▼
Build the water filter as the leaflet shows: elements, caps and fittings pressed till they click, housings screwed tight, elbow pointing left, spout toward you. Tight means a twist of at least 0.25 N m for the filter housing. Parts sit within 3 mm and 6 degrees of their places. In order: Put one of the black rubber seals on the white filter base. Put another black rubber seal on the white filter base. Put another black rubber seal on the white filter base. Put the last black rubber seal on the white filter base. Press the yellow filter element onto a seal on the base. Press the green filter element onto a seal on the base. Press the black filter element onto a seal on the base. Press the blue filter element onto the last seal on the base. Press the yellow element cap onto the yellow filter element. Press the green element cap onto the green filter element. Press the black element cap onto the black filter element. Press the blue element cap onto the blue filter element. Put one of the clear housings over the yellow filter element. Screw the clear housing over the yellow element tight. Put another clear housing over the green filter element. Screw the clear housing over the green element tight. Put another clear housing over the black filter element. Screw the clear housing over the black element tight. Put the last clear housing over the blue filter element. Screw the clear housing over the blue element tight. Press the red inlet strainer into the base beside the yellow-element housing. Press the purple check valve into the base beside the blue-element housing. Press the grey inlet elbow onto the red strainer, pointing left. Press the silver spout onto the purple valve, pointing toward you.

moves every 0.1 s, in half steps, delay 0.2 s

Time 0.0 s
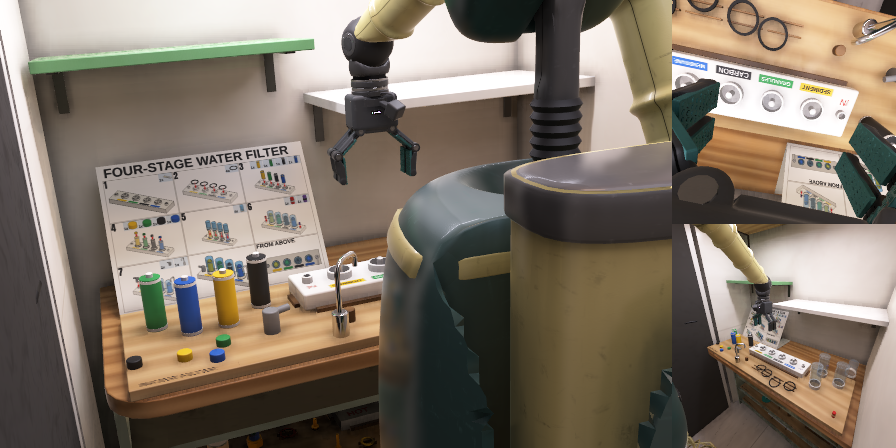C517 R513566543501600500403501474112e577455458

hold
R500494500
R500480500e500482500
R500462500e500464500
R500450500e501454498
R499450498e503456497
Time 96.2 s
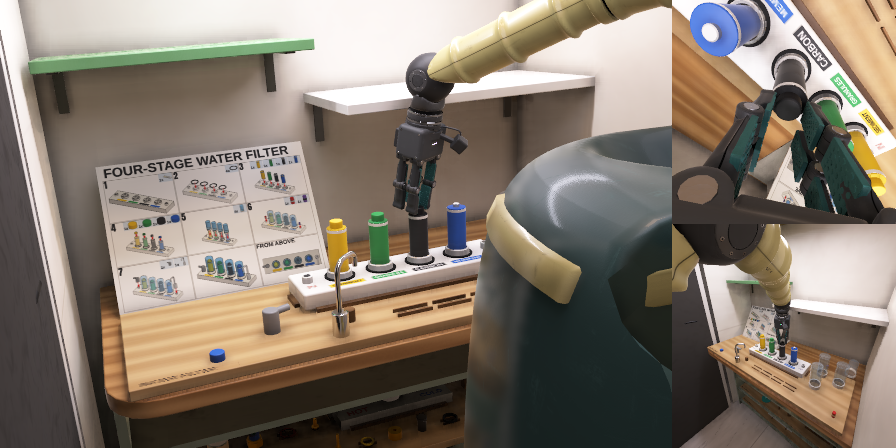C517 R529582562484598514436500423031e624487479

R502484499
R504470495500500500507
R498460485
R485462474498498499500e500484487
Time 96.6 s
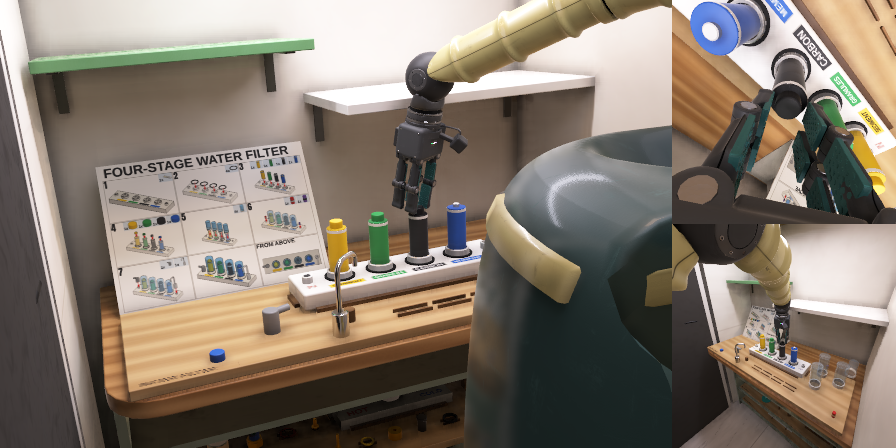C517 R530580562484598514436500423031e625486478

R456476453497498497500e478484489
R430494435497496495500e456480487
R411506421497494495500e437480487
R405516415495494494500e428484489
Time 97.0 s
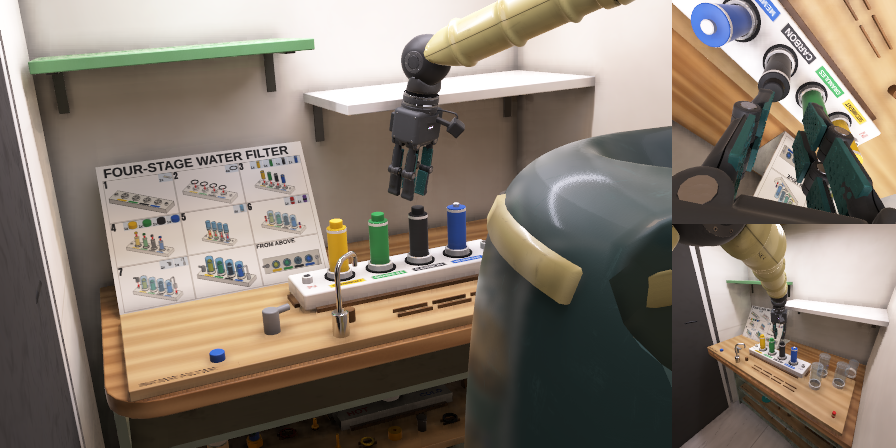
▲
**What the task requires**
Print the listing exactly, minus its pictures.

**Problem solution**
Build the water filter as the leaflet shows: elements, caps and fittings pressed till they click, housings screwed tight, elbow pointing left, spout toward you. Tight means a twist of at least 0.25 N m for the filter housing. Parts sit within 3 mm and 6 degrees of their places. In order: Put one of the black rubber seals on the white filter base. Put another black rubber seal on the white filter base. Put another black rubber seal on the white filter base. Put the last black rubber seal on the white filter base. Press the yellow filter element onto a seal on the base. Press the green filter element onto a seal on the base. Press the black filter element onto a seal on the base. Press the blue filter element onto the last seal on the base. Press the yellow element cap onto the yellow filter element. Press the green element cap onto the green filter element. Press the black element cap onto the black filter element. Press the blue element cap onto the blue filter element. Put one of the clear housings over the yellow filter element. Screw the clear housing over the yellow element tight. Put another clear housing over the green filter element. Screw the clear housing over the green element tight. Put another clear housing over the black filter element. Screw the clear housing over the black element tight. Put the last clear housing over the blue filter element. Screw the clear housing over the blue element tight. Press the red inlet strainer into the base beside the yellow-element housing. Press the purple check valve into the base beside the blue-element housing. Press the grey inlet elbow onto the red strainer, pointing left. Press the silver spout onto the purple valve, pointing toward you.

moves every 0.1 s, in half steps, delay 0.2 s

Time 0.0 s
C517 R513566543501600500403501474112e577455458

hold
R500494500
R500480500e500482500
R500462500e500464500
R500450500e501454498
R499450498e503456497
Time 96.2 s
C517 R529582562484598514436500423031e624487479

R502484499
R504470495500500500507
R498460485
R485462474498498499500e500484487
Time 96.6 s
C517 R530580562484598514436500423031e625486478

R456476453497498497500e478484489
R430494435497496495500e456480487
R411506421497494495500e437480487
R405516415495494494500e428484489
Time 97.0 s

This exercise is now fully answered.